A fan's notes. Average salaries for baseball players this season reached $2.63 million. Among the top earners are three New York Yankees: Alex Rodriguez, in the No. 1 spot for the fifth straight year, at $25.7 million. Derek Jeter is fourth at 19.6 million and Mike Mussina fifth at $19 million. San Francisco's Barry Bonds, still on the disabled list after knee surgery, is second at $22 million, and Boston's Manny Ramirez at $19.8 million.

Awesome is the only word to describe the Yankee's payroll. At $199 million, it is well over the combined payrolls of five other major league teams: Cleveland ($41.8 million), Milwaukee ($40.2 million), Pittsburgh ($38.1 million), Kansas City ($36.9 million), Kansas City ($36.9 million) and Tampa Bay ($29.9 million).

Old soldiers. Faced with shortfalls in recruiting volunteers and retaining current enlistees in the Army National Guard and Reserve, the Pentagon has quietly raised the maximum age for new enlistments from 35 to 39 years. Described as a "three-year test," the move comes as recruiters are finding it increasingly difficult to convince prospects to join. And unit commanders find it equally hard to convince troops to remain in uniform beyond their initial contracts.

The Pentagon can only blame itself for the mess. Hundreds of thousands of part-time soldiers have found themselves faced with multiple tours of duty in combat zones, under two-year mobilization orders. Of the 412,000 Guard and Reserve troops activated since Sept. 11, 2001, more than 63,000 have been mobilized twice, increasing the hardships and discontent. Nearly half the forces now serving in the Middle East and Central Asia are from the two reserve components.
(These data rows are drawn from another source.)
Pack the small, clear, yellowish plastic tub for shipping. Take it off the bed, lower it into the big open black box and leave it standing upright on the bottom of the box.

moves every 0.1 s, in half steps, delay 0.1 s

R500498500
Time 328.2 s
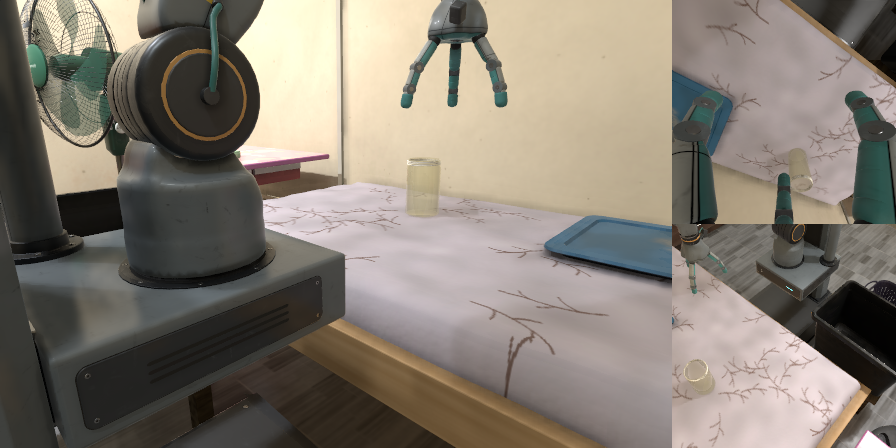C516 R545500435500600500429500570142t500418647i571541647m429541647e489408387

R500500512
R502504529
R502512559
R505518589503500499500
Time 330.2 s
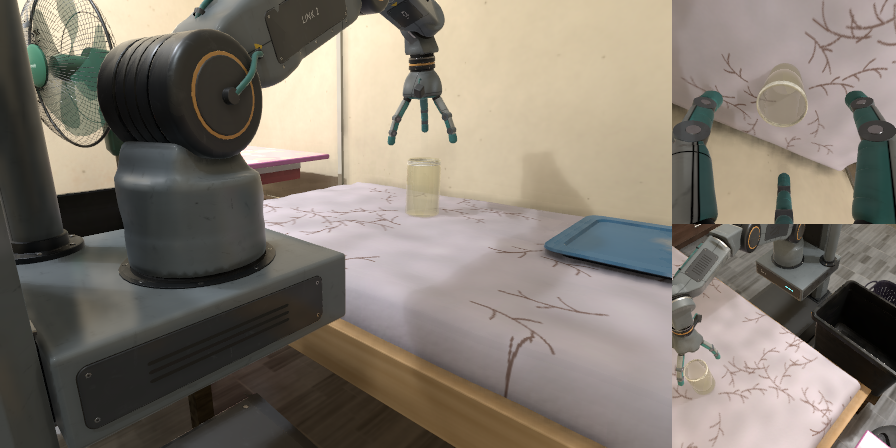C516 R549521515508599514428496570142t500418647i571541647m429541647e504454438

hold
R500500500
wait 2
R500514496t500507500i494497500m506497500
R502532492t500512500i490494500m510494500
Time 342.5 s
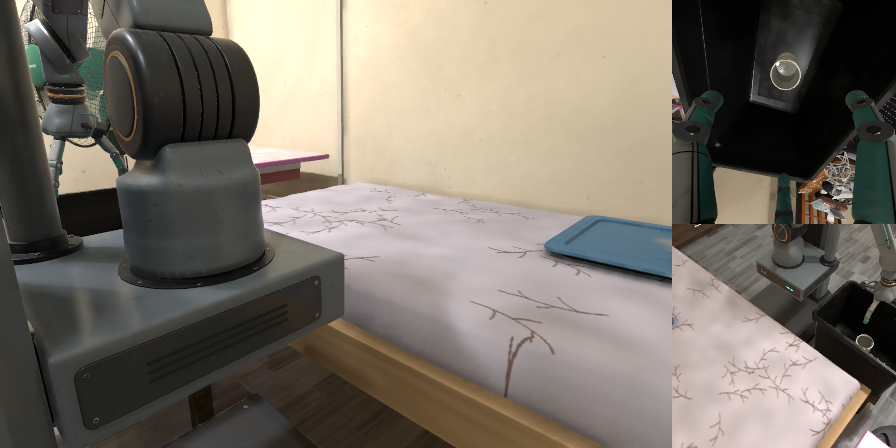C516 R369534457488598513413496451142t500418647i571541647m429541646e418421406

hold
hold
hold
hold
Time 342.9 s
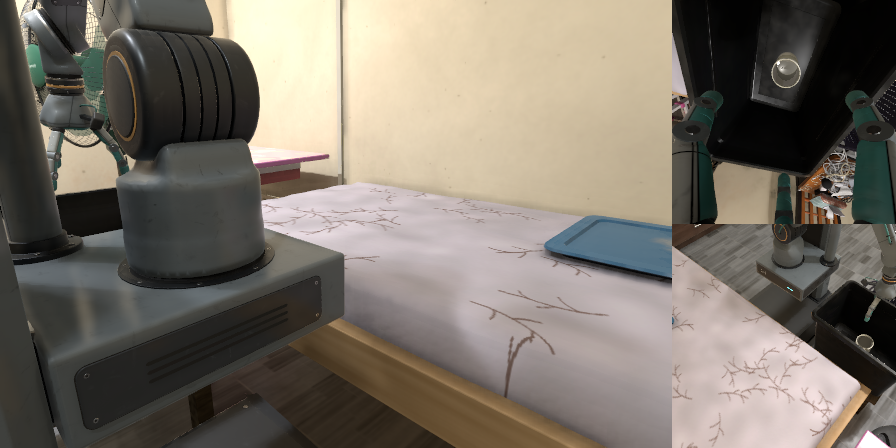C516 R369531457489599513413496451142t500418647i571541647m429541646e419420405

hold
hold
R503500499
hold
Tooting my horn. Having taught nonfiction writing by mail for the past 17 years, my pro bono lessons have been gradually displaced by the Internet. Students are no loner willing to suffer the wait for what has come to be called “snail mail”--and I have found no way to make old-fashioned proofreaders' marks on a computer. One of the blessings of the drop-off in students is that I can now devote more time to my own writing. My first emancipated effort appears in the May issue of Writer's Digest now on newsstands and in bookstores--a playful article entitled, "The Work Habits of Highly Successful Writers."